No último texto publicado nesta coluna, minha colega Tamires escreveu sobre o uso de metáforas na DBT. Tenho que agradecê-la por ter explicado a vocês, além da importância, a aplicação de tal estratégia, pois isso irá me ajudar a cumprir com meu objetivo neste artigo. As metáforas na DBT fazem parte do grupo de estratégias dialéticas utilizadas ao longo de todo tratamento com a finalidade de trabalhar as tensões que existem entre opostos, contradições e polarizações na terapia e na vida do paciente (Linehan, 2010). Essas estratégias ajudam o terapeuta DBT a manter-se dialético. Mas afinal de contas, o que é manter-se dialético na DBT?

Muitos dos problemas enfrentados pelos pacientes levam os terapeutas a necessitar pensar claramente em situações extremas. Como podemos imaginar, diante de problemas complexos é natural que os indivíduos, no geral, tendam a buscar certezas, apoiando-se em padrões cognitivos, ou comportamentais antigos e com isso tornando-se menos flexíveis psicologicamente. Essa ausência de flexibilidade também pode ocorrer nos processos de psicoterapia.     Quando terapeutas e pacientes assumem formas de pensar e agir polarizados, ou seja, menos flexíveis e dicotômicos, é natural que tensões entre eles se criem. Vamos tomar como exemplo quando um paciente diz que irá abandonar a terapia, pois ela não está funcionando. O paciente diz que não voltará mais às sessões. Diante de uma situação assim, faz sentido que a apreensão do terapeuta o leve a se focar acentuadamente em ideias de que o paciente não pode abandonar a terapia e realize intervenções pautadas por tais pensamentos. Assim, paciente e terapeuta ficam em dois polos opostos: um deles na posição de que a terapia não é a solução e o outro no oposto de que a terapia é a única solução.

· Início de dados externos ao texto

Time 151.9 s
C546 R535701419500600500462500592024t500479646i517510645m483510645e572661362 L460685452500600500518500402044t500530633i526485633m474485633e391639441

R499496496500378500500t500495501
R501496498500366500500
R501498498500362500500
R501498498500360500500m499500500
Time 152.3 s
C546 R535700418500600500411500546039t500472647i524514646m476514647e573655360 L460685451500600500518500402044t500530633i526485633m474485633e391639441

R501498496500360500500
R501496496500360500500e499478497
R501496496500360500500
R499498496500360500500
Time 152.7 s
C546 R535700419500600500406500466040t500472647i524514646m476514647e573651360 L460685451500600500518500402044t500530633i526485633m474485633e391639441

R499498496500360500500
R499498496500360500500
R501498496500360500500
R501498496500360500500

Vamos tentar falar disso através de uma metáfora utilizada por Linehan (2010) para explicar as tensões e movimentos dialéticos da DBT. Imaginem uma haste de bambu equilibrada sobre uma tênue linha no topo do Grand Canyon. Na terapia, é como se paciente e terapeuta estivessem nos extremos dessa haste. Enquanto o paciente se move continuamente para frente e para trás, da extremidade ao meio, e do meio a extremidade, o terapeuta se move também, tentando manter o equilíbrio da haste sobre a linha e evitando uma queda, ou que ela se quebre. A grande dificuldade é que se paciente e terapeuta se movem continuamente para trás, ou seja, assumindo posições opostas, na tentativa de manter o equilíbrio, os riscos de ambos caírem no Canyon aumenta. Portanto, a tarefa do terapeuta não é apenas manter o equilíbrio, mas sim mentê-lo de forma que ambos, paciente e terapeuta, se movem em harmonia para o meio, alcançando uma compreensão da realidade e ações mais balanceadas e menos polarizadas.

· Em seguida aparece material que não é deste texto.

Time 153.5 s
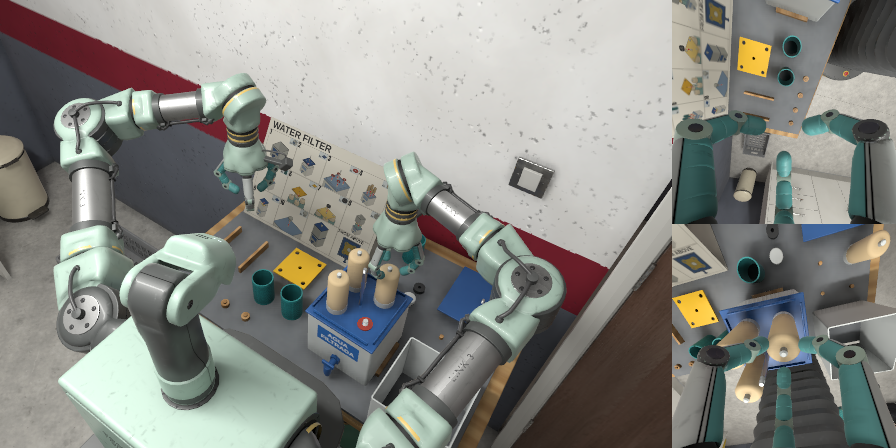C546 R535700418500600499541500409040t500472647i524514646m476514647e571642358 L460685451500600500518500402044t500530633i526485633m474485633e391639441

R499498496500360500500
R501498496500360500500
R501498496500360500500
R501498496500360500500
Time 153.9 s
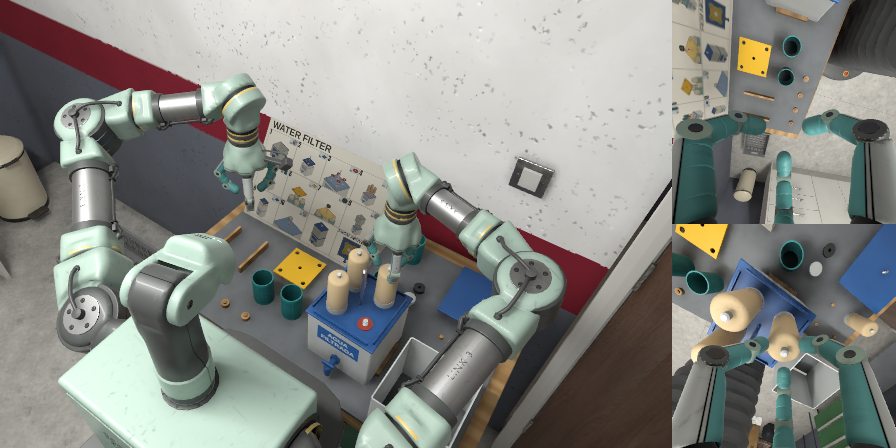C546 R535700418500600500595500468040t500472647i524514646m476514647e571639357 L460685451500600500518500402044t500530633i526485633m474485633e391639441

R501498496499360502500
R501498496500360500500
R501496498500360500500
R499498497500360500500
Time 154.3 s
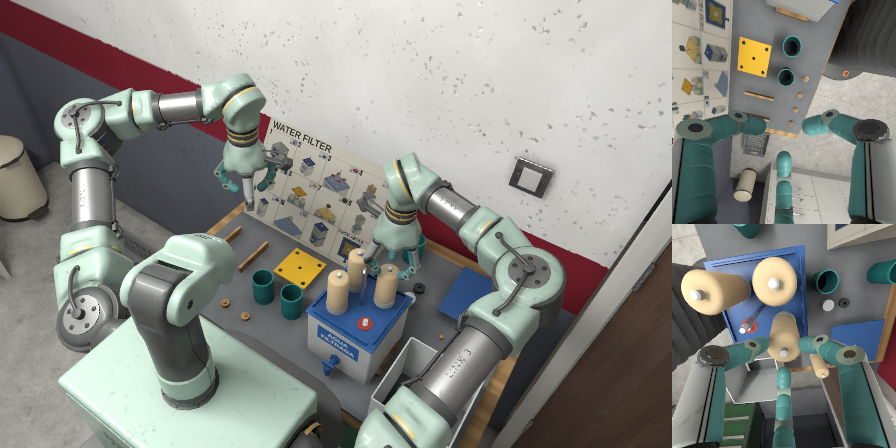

Se o terapeuta se mantiver no extremo oposto desta haste tentando convencer o paciente de que ele não pode abandonar a terapia, um desequilíbrio importante pode ocorrer. Nesse cenário, manter-se dialético envolve a habilidade de resistir às simplificações (como por exemplo “abandonar a terapia não será bom para você”, ou “a terapia não está adiantando”) e ir além de compromissos frágeis (como por exemplo “eu gostaria da sua palavra de que você não irá abandonar a terapia”) e no lugar disso, buscar a combinação dos polos: solução de problemas e validação; razão e emoção; e aceitação e mudança. Ou seja, é necessário compreender e validar a experiência do paciente de que a terapia não está funcionando, aceitá-la e compreendê-la de modo que alternativas possam ser pensadas para corrigir os problemas e solucionar as dificuldades. Mais uma metáfora, aqui, para nos ajudar. Imaginem um campo de futebol. Em sua essência, um jogo de futebol consiste em dialética, ou seja, na tensão entre dois times com um mesmo objetivo de vitória jogando em direções contrárias e contra um ao outro. Porém, no “jogo de futebol” da DBT, terapeuta e paciente não estão, necessariamente, em times opostos. Jogar contra o paciente não seria agir de maneira dialética; requer equilíbrio e coragem do terapeuta jogar em ambos os times procurando entender, genuinamente, a “sabedoria” na experiência de querer abandonar a terapia, ao mesmo tempo em que, siga promovendo a esperança e o engajamento do paciente no tratamento (Swenson, 2016).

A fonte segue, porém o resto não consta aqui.